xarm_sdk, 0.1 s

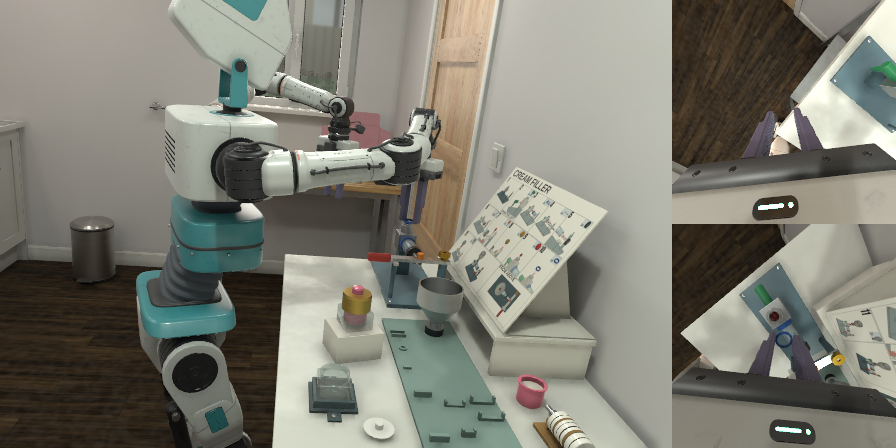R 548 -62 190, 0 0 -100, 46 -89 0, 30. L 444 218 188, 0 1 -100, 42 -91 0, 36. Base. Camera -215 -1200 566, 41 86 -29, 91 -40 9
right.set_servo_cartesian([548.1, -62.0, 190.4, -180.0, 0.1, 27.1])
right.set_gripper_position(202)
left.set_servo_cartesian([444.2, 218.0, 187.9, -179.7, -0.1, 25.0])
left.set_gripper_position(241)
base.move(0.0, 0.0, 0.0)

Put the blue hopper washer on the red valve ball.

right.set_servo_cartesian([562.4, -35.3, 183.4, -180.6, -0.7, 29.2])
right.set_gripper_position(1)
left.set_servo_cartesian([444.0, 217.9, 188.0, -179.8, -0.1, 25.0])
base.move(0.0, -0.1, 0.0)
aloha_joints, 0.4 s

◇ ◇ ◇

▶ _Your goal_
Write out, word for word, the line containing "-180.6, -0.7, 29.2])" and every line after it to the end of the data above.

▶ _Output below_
right.set_servo_cartesian([562.4, -35.3, 183.4, -180.6, -0.7, 29.2])
right.set_gripper_position(1)
left.set_servo_cartesian([444.0, 217.9, 188.0, -179.8, -0.1, 25.0])
base.move(0.0, -0.1, 0.0)
aloha_joints, 0.4 s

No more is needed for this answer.